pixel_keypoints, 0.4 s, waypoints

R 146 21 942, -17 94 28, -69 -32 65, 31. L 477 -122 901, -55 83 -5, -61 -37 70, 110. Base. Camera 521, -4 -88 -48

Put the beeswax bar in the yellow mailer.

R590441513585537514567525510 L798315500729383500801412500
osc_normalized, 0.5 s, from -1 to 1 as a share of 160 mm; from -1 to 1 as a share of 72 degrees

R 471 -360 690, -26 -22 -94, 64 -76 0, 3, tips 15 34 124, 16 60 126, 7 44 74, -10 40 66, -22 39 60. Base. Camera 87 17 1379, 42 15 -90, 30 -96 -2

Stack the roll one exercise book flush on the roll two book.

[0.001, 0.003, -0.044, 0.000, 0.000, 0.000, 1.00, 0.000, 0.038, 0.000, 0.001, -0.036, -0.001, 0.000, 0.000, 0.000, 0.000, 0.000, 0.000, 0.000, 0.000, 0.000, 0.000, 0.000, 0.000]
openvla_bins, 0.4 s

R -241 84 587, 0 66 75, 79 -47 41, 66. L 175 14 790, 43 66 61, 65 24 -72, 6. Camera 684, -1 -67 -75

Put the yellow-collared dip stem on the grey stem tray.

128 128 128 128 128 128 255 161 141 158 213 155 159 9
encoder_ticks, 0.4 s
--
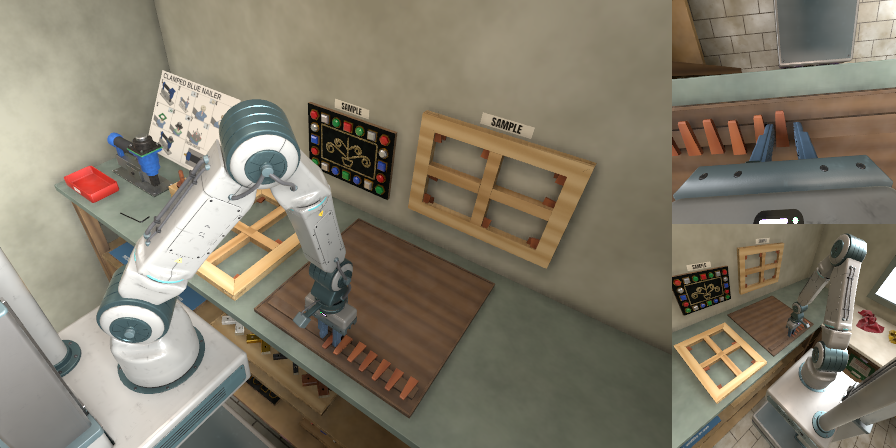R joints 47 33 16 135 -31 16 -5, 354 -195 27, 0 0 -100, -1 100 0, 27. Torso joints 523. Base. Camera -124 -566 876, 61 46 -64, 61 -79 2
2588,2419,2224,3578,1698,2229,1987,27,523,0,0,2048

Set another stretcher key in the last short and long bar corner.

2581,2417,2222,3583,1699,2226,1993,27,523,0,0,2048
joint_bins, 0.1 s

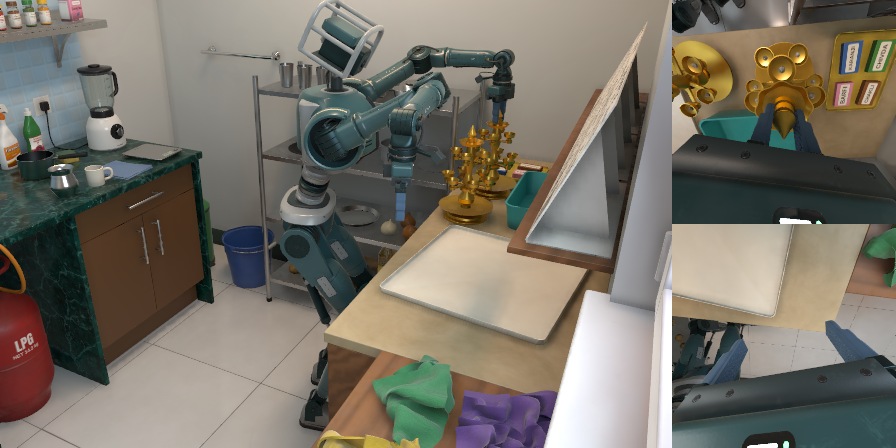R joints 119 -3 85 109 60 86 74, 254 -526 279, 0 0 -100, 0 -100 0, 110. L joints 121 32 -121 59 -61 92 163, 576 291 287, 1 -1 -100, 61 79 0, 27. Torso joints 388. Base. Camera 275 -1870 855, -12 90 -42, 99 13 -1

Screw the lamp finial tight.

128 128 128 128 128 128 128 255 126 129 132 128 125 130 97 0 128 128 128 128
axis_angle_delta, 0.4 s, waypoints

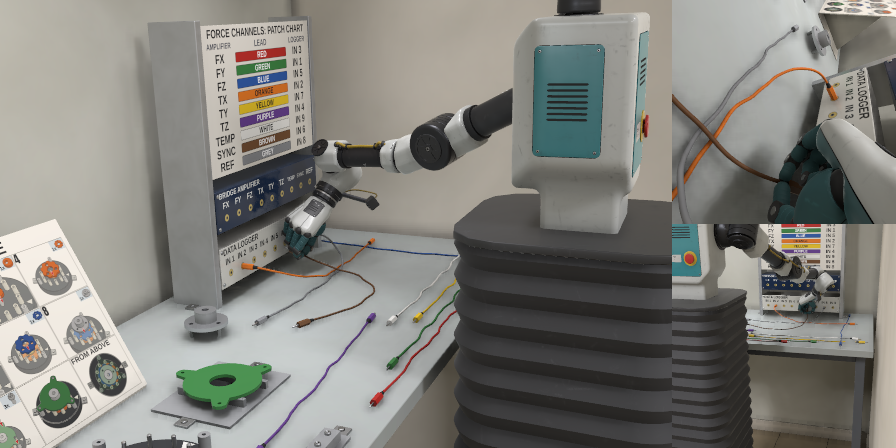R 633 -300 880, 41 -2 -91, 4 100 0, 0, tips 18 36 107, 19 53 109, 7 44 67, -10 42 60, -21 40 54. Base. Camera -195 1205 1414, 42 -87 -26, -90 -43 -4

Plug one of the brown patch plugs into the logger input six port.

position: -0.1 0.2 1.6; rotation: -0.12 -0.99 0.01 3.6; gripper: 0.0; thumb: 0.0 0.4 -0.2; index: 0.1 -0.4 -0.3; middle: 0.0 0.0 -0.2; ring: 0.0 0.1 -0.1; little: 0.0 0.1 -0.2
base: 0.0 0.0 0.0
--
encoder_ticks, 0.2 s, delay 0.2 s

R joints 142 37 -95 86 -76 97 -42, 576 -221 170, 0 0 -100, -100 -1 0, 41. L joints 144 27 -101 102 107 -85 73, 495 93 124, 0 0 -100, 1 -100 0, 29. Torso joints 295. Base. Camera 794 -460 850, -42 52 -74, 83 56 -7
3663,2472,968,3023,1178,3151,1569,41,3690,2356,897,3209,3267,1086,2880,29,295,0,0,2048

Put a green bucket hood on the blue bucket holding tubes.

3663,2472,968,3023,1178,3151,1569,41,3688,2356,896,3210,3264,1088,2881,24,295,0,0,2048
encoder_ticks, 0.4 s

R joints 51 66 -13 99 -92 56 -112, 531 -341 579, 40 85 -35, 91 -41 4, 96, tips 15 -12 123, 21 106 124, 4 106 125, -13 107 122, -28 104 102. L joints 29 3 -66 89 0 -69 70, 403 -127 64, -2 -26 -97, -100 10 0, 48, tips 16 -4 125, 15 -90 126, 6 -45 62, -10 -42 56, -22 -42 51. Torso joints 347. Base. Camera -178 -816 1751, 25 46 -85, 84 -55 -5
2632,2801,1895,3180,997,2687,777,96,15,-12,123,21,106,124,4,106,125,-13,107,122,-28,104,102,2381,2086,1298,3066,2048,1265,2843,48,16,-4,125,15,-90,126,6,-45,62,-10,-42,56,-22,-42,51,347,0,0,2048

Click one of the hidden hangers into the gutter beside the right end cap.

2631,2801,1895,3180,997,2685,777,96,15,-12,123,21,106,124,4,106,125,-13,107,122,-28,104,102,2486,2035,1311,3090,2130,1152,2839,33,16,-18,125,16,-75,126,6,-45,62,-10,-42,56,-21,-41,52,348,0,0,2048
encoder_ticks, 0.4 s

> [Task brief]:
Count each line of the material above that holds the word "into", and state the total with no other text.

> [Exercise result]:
2